How Much Can We Trust LLM Search Agents? Measuring Endorsement Vulnerability to Web Content Manipulation

arXiv:2606.16821v1 Announce Type: new Abstract: Large language model (LLM)-based search agents synthesize open-web content into actionable recommendations on behalf of users, creating a risk that attacker-published pages are transformed into endorsed claims. We introduce SearchGEO, a controlled evaluation framework for measuring endorsement corruption in LLM-based web-search agents, combining a web-evidence manipulation pipeline, a five-mode attack taxonomy, and multiple output-level metrics. We evaluate 13 LLM backends on 308 cases each. Results show that vulnerability patterns vary across ba
The proliferation of LLM-based search agents necessitates immediate assessment of their vulnerabilities as they are increasingly deployed for user recommendations.

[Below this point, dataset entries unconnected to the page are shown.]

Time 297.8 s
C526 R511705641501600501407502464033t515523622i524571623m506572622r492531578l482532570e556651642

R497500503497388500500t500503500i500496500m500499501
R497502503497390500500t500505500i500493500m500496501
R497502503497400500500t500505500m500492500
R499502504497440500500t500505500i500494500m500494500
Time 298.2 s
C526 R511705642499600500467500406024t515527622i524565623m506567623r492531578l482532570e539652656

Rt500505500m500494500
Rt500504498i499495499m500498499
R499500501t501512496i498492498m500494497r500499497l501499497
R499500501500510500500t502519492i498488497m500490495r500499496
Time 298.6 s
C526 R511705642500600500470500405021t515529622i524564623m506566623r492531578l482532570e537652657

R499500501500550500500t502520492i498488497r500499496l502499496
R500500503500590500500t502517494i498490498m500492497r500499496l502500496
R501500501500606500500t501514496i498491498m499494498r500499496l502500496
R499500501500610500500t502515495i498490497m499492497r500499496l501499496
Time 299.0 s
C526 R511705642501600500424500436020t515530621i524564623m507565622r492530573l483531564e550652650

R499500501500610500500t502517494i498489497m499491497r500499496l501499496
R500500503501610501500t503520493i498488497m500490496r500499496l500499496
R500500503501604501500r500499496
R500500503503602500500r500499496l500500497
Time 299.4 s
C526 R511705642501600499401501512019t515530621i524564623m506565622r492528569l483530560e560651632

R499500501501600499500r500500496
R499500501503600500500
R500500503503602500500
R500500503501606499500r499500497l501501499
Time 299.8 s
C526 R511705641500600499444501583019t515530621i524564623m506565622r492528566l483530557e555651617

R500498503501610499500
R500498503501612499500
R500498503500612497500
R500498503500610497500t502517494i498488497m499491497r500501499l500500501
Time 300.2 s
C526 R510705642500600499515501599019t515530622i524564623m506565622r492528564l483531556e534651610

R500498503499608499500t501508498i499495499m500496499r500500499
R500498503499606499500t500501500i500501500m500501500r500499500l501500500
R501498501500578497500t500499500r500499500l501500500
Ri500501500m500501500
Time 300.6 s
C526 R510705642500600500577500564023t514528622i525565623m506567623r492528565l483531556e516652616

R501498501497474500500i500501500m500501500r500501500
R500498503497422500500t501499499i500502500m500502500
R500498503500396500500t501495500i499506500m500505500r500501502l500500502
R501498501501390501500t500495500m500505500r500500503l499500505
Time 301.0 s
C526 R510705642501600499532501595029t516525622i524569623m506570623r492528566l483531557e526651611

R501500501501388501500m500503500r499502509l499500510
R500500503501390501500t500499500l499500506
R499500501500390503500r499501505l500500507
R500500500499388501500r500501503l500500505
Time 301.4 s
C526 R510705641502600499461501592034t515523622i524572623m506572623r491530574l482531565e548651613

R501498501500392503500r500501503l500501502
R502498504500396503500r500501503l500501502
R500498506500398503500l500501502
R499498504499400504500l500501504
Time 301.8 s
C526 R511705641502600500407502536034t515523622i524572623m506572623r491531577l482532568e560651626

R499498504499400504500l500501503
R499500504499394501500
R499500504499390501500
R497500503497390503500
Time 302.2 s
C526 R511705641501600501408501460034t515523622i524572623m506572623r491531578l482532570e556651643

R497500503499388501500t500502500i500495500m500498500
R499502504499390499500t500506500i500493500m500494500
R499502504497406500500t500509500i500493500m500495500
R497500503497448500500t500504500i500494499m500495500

This research highlights critical security flaws in LLM search agents, posing significant risks to information integrity and user trust in AI-generated content.
The understanding of how easily LLM search agents can be manipulated will drive new security protocols and evaluation frameworks for their development and deployment.
- · Cybersecurity researchers
- · AI ethics and safety organizations
- · Developers of robust LLM security tools
- · Users trusting unverified LLM recommendations
- · Companies deploying insecure LLM agents
- · LLM developers ignoring security vulnerabilities
Increased scrutiny and demand for 'secure by design' principles in LLM development.
Development of new attack vectors and defenses, creating an arms race in LLM security.
Potential for regulatory bodies to mandate specific security standards for AI agents, impacting their commercialization.
This signal links to a primary source. Continuum Brief monitors and indexes it as part of the live intelligence stream — we do not republish source content.